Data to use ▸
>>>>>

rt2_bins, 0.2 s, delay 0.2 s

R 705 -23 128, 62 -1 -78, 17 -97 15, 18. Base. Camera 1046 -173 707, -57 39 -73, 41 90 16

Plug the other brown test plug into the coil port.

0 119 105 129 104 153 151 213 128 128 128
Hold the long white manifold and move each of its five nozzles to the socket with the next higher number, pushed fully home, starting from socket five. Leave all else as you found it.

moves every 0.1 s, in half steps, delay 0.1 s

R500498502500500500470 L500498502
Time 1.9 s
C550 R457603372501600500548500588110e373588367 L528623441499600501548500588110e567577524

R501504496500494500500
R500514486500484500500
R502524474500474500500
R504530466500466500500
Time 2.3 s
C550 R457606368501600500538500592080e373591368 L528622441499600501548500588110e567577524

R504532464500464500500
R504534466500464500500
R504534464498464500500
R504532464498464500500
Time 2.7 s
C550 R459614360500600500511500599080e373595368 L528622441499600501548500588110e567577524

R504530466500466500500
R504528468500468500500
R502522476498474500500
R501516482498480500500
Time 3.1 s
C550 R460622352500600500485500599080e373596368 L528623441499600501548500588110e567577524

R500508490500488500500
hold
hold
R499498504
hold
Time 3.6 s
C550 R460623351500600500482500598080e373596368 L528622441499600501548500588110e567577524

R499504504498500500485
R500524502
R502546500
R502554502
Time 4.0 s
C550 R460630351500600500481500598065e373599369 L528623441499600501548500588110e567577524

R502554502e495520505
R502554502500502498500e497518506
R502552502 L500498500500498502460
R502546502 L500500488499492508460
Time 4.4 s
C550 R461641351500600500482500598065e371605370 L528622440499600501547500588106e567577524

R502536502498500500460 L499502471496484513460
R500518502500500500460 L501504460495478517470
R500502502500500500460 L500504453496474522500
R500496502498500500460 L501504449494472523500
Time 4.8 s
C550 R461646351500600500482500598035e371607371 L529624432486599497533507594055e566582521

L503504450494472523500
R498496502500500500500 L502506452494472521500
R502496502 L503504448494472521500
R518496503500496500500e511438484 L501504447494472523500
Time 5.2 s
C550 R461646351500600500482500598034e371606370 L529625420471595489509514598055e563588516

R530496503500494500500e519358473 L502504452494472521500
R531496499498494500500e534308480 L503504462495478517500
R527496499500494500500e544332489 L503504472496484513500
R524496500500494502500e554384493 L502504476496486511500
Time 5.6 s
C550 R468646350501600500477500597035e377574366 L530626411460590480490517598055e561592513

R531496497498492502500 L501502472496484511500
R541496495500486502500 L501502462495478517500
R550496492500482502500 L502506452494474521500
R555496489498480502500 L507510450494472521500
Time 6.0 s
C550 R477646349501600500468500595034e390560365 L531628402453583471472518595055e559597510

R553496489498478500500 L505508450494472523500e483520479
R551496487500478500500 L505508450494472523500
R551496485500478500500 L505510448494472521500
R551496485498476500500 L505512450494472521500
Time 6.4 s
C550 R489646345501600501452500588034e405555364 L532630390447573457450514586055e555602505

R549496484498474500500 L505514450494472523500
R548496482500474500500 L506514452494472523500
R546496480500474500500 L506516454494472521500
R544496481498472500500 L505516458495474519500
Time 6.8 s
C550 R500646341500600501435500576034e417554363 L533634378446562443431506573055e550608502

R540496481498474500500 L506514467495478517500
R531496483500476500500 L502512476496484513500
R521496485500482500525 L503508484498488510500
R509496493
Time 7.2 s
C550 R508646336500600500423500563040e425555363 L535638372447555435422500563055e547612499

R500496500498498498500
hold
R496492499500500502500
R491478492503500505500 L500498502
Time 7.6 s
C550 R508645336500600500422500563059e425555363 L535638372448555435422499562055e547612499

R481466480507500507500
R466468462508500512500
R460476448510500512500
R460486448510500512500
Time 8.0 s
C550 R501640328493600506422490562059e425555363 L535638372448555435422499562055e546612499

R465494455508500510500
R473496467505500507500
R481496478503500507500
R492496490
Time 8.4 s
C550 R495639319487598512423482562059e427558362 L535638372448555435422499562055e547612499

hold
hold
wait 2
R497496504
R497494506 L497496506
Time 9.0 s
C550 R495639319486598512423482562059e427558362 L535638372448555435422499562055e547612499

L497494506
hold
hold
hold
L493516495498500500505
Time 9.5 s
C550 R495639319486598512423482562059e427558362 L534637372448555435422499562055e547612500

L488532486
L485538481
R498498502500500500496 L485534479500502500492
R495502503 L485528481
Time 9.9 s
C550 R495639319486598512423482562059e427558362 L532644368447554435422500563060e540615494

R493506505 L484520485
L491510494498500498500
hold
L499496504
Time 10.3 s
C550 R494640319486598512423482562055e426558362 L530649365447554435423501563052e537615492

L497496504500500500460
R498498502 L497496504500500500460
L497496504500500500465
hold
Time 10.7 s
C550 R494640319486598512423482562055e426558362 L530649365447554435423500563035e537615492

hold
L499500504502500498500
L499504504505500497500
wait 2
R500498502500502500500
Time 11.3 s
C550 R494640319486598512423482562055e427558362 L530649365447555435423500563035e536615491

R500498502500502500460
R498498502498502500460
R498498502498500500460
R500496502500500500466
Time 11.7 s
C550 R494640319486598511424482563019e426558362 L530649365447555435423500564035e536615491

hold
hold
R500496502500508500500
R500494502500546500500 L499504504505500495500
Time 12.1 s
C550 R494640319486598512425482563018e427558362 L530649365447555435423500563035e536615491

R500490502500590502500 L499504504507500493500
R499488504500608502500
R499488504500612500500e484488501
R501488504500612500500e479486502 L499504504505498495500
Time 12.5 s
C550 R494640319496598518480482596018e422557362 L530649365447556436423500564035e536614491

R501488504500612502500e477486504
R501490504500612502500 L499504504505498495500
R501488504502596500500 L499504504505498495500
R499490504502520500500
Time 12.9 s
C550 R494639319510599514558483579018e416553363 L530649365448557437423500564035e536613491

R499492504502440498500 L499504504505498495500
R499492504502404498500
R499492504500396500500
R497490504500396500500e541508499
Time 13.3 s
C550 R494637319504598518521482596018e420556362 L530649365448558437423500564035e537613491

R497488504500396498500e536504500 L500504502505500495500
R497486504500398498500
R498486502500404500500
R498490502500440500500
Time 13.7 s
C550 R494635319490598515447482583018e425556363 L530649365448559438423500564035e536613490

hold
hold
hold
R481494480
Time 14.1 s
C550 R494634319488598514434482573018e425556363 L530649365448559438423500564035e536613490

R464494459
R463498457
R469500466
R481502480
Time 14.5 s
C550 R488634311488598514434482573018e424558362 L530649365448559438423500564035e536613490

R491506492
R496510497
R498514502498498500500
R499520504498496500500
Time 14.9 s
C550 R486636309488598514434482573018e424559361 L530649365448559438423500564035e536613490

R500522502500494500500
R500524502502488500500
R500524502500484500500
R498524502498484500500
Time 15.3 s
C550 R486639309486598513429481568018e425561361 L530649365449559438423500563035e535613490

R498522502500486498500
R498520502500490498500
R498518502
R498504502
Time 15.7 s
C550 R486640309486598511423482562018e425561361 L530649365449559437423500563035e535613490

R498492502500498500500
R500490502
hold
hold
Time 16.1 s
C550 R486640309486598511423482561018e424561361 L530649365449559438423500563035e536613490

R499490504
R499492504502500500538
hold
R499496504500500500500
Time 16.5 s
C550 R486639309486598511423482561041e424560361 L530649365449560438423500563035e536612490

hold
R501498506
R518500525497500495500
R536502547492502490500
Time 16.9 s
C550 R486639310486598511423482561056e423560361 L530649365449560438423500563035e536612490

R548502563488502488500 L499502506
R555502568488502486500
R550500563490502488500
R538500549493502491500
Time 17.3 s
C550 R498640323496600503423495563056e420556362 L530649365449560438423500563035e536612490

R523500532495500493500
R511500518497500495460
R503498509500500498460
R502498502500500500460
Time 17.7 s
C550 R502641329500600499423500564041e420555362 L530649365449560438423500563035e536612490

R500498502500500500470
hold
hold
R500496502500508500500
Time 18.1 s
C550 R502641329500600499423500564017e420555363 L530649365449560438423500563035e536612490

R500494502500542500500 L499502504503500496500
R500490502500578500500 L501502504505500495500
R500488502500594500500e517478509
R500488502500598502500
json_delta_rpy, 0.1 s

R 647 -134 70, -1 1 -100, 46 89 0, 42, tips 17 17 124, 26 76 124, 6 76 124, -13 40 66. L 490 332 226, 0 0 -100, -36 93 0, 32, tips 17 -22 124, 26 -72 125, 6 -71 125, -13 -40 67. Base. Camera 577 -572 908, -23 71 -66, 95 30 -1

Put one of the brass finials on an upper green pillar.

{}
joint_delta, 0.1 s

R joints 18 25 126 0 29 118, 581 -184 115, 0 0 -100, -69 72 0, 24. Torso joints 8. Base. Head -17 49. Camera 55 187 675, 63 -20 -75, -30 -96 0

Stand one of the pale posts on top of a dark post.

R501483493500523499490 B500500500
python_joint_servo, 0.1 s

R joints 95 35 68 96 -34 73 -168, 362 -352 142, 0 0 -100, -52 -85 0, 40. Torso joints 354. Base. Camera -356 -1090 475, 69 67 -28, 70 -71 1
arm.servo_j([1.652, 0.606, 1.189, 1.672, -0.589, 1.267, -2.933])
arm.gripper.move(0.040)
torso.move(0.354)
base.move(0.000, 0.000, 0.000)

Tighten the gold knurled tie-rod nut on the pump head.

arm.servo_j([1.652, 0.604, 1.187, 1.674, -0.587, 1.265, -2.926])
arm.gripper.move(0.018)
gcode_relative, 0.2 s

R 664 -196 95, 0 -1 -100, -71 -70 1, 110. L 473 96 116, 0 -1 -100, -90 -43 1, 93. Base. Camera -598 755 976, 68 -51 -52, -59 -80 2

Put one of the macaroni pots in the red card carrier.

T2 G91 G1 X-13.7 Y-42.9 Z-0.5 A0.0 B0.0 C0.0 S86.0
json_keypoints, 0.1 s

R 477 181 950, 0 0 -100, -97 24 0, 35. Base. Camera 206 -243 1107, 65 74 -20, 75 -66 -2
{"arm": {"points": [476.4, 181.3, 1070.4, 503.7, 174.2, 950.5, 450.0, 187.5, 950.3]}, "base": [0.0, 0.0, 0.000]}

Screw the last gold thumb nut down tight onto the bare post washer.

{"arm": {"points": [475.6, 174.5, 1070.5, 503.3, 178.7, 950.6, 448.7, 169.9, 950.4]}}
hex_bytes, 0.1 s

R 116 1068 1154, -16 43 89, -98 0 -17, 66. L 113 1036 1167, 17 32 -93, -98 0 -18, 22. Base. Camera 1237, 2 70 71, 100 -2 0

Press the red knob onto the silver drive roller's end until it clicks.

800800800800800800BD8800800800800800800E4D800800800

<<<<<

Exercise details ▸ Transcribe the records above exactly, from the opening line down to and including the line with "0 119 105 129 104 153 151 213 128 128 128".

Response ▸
rt2_bins, 0.2 s, delay 0.2 s

R 705 -23 128, 62 -1 -78, 17 -97 15, 18. Base. Camera 1046 -173 707, -57 39 -73, 41 90 16

Plug the other brown test plug into the coil port.

0 119 105 129 104 153 151 213 128 128 128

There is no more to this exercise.